Solo – Langkah panjang tampaknya memang harus ditempuh kalangan eksportir mebel demi mendapatkan sertifikat Sistem Verifikasi Legalitas Kayu (SVLK) dari pemerintah. Mengingat sejauh ini pelaku usaha mebel masih terganjal sejumlah dokumen teknis yang menyangkut perizinan.
Selain dokumen-dokumen yang menyangkut legalitas perusahaan, Wakil Ketua Asosiasi Industri Permebelan dan Kerajinan Indonesia (Asmindo) Komda Soloraya, Adi Dharma Santoso, menyebut eksportir juga harus melekatkan dokumen lacak balak (chain of custody) sebagai kelengkapan proses sertifikasi.
“Hal-hal itu yang menjadi kendala dalam grup, disamping memang masih ada kendala manajerial.

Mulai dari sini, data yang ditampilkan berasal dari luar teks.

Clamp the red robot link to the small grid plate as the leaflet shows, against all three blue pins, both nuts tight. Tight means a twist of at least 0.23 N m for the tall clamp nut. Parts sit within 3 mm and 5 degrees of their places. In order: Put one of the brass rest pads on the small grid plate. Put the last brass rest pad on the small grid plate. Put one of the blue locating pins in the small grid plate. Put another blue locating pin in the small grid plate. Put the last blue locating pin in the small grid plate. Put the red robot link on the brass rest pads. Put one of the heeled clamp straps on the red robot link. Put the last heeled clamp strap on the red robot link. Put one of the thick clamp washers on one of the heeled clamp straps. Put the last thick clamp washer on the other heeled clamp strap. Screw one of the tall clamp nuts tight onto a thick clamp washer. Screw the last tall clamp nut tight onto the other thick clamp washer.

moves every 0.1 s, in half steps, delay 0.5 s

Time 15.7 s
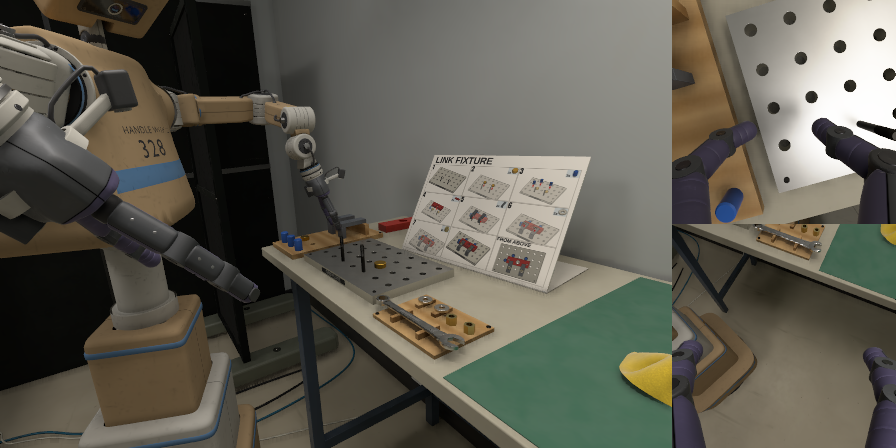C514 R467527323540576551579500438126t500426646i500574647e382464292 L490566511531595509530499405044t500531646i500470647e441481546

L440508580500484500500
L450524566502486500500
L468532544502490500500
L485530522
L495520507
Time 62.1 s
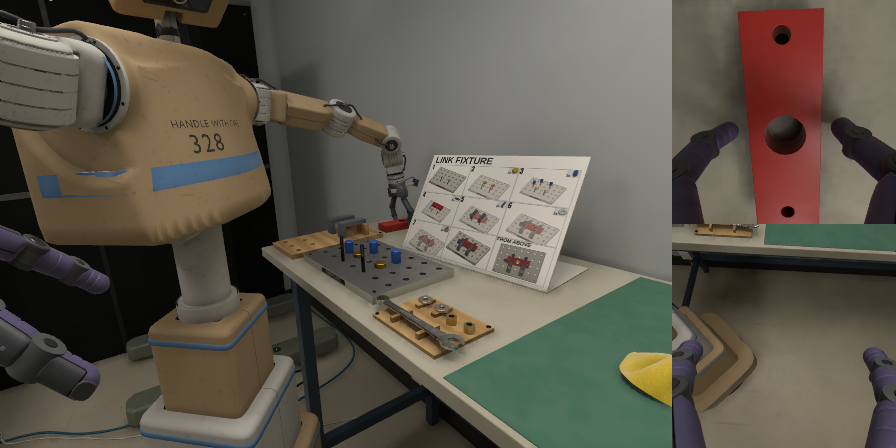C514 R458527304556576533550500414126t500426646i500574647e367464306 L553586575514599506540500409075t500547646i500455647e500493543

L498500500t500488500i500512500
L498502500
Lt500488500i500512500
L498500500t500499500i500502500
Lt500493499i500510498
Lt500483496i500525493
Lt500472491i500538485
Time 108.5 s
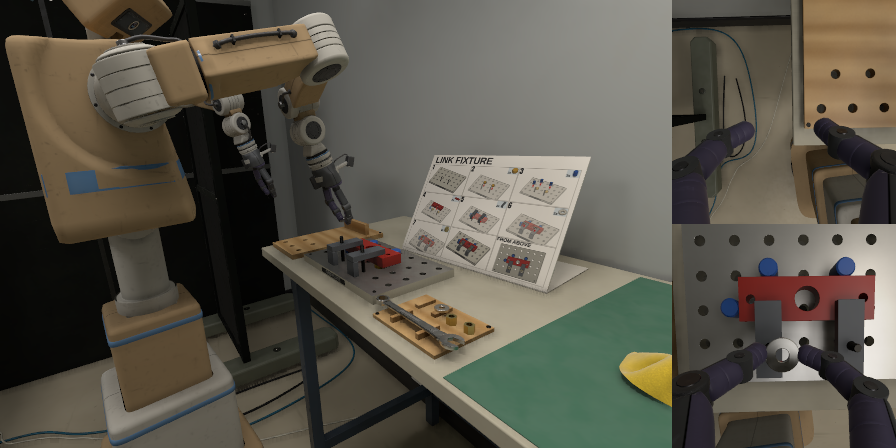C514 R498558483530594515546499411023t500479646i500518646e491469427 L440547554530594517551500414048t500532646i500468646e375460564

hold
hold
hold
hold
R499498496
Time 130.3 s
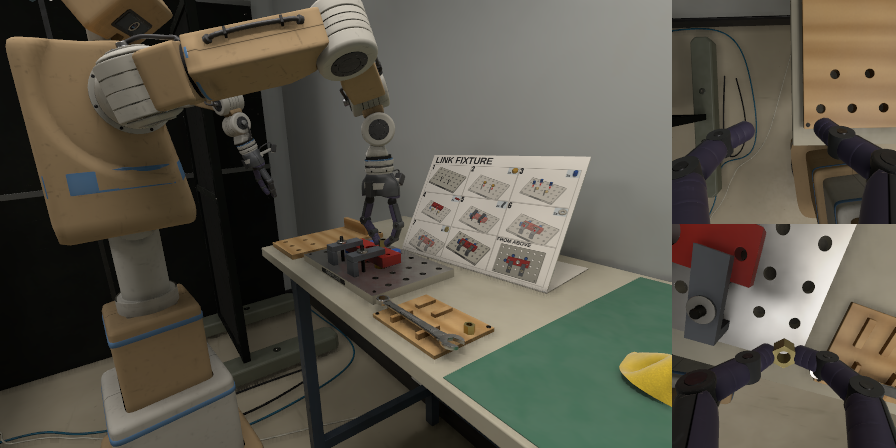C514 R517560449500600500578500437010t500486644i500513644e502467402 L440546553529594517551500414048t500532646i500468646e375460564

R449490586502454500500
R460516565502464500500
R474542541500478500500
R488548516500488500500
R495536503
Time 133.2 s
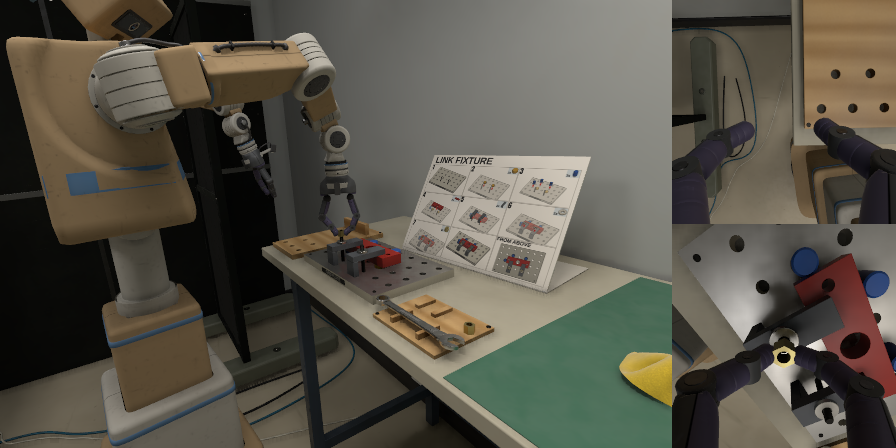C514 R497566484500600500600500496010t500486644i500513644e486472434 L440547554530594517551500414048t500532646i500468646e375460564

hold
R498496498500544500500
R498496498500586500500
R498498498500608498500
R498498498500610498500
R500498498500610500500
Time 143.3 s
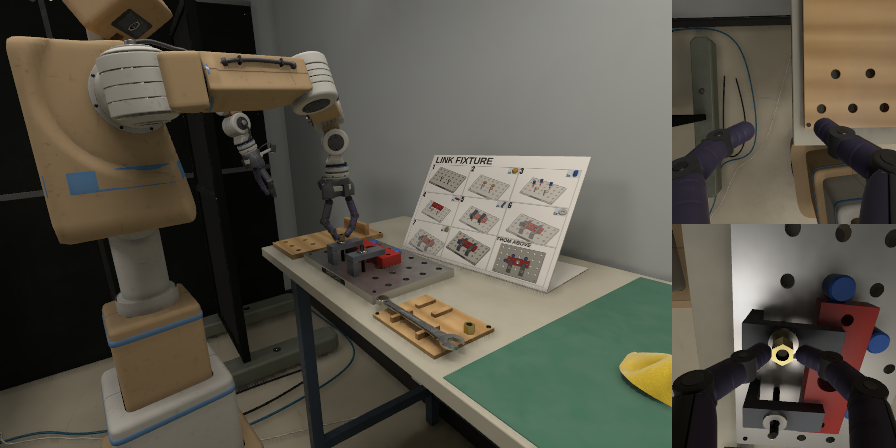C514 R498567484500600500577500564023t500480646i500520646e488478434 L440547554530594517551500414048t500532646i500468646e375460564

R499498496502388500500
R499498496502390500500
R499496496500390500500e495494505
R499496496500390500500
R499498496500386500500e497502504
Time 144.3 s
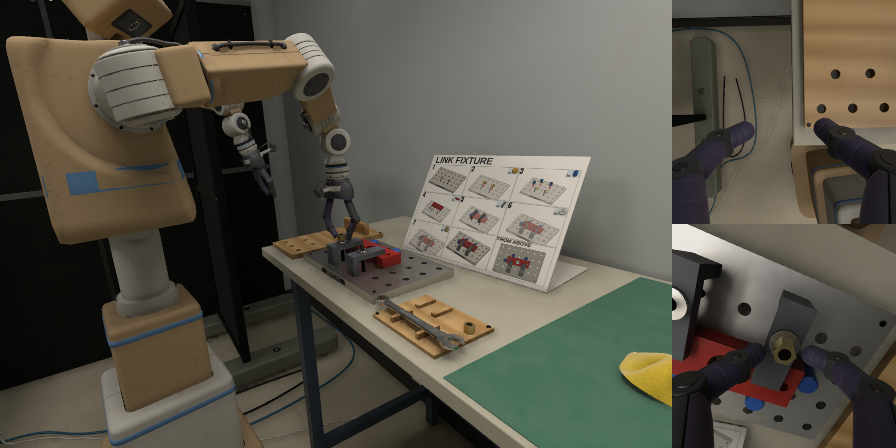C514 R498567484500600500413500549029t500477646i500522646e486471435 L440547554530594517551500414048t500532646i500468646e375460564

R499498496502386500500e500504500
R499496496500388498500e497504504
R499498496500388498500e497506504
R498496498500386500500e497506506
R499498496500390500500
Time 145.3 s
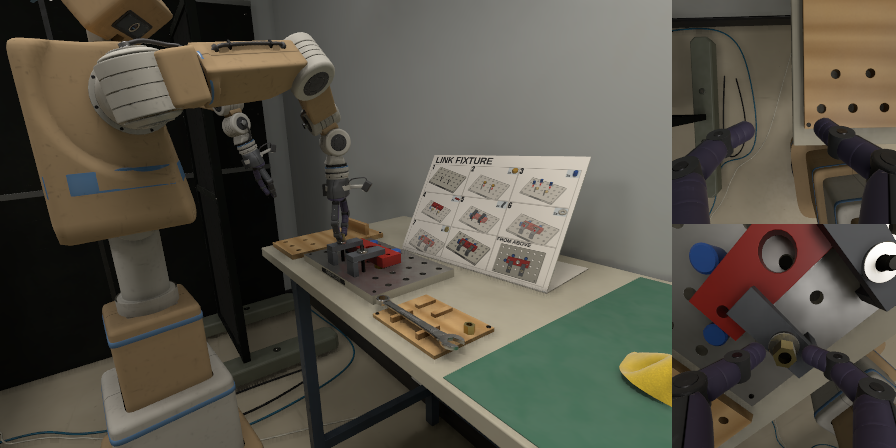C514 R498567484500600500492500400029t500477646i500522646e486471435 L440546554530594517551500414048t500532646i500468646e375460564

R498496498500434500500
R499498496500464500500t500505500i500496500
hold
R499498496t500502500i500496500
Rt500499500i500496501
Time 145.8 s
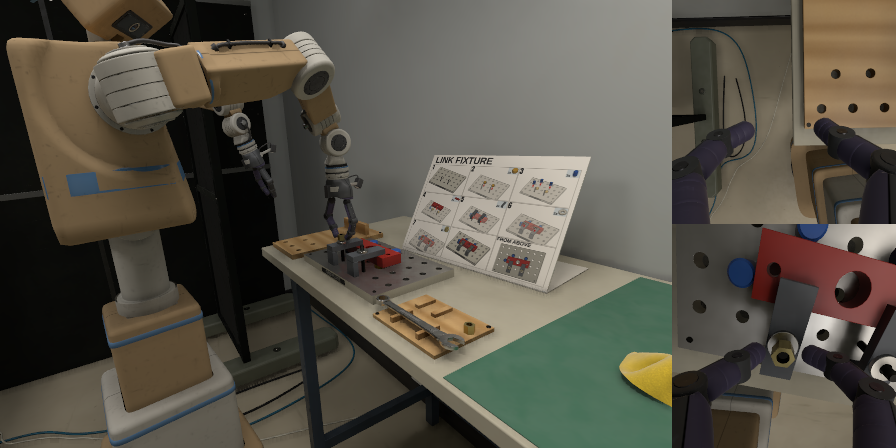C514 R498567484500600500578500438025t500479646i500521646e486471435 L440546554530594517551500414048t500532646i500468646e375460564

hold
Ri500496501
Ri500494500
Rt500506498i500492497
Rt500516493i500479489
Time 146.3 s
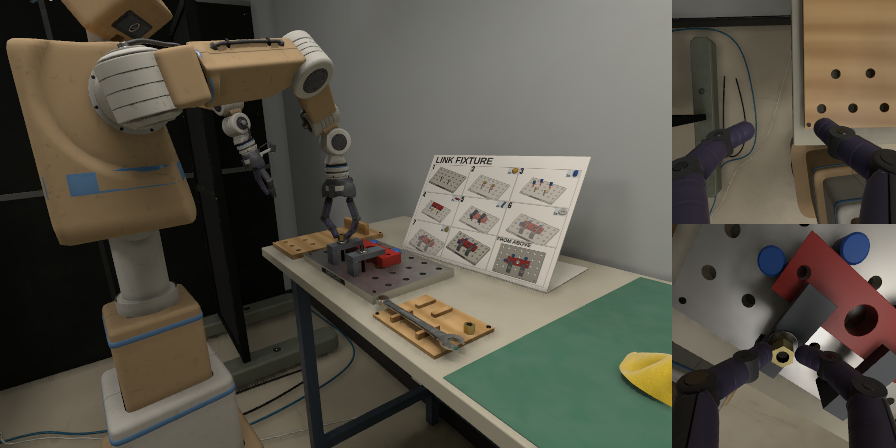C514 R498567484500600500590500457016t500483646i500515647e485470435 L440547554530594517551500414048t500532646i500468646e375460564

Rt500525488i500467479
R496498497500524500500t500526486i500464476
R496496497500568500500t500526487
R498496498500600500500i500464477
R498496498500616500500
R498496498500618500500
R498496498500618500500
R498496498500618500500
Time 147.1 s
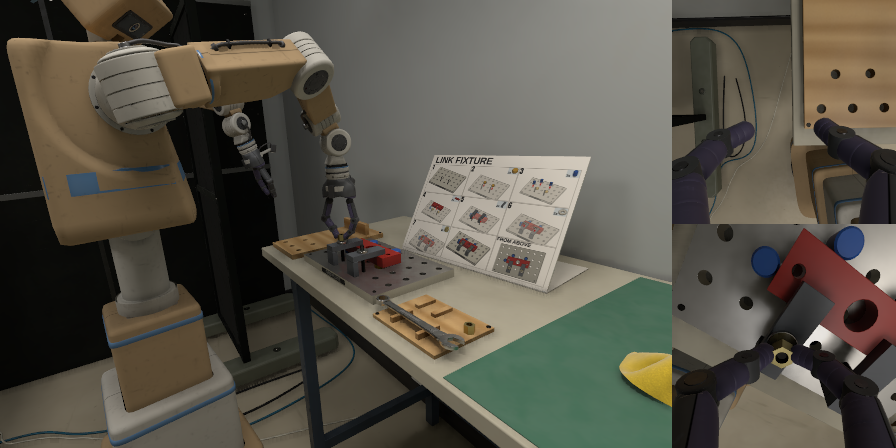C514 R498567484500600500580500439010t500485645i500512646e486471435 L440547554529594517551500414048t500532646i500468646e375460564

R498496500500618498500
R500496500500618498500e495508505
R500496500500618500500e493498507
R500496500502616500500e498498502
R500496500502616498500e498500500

Bagaimana memformulasikan sistem dari sekian banyak perusahaan yang disatukan dalam satu manajerial,” katanya, saat ditemui wartawan, di sela-sela acara Persiapan Pilot Project Nasional Penerapan SVLK secara Grup, di Graha Sabha Buana, Selasa (20/11).
Oleh sebab itu, guna memuluskan langkah sertifikasi perlu adanya dukungan pemerintah daerah terkait proses perizinan dokumen legal perusahaan. Mengingat hingga kini masih ada kabupaten yang menerapkan prosedur berbelit dan mahal dalam pelayanan dokumen usaha.
Koordinator Kelompok SVLK, Zakki Riyan Isnaini, membenarkan saat ini kendala utama sertifikasi SVLK tidak jauh dari dokumen legal formal perusahaan. Pelaku ekspor mebel harus memegang dokumen Eksportir Terdaftar Produk Industri Kayu (ETPIK). Sementara untuk mendapatkannya, eksportir setidaknya harus mengantongi sejumlah dokumen legal seperti HO, SIUP, TDP, NPWP dan IUI.
Sementara itu, persyaratan yang dibutuhkan untuk bisa mengikuti sertifikasi secara kolektif (grup), setidaknya pelaku usaha harus sudah memiliki surat tanda daftar industri (TDI). Di sisi lain, sistem sertifikasi secara grup ini hanya boleh diikuti pelaku UKM dengan omzet usaha di bawah Rp 200 juta di luar tanah dan bangunan.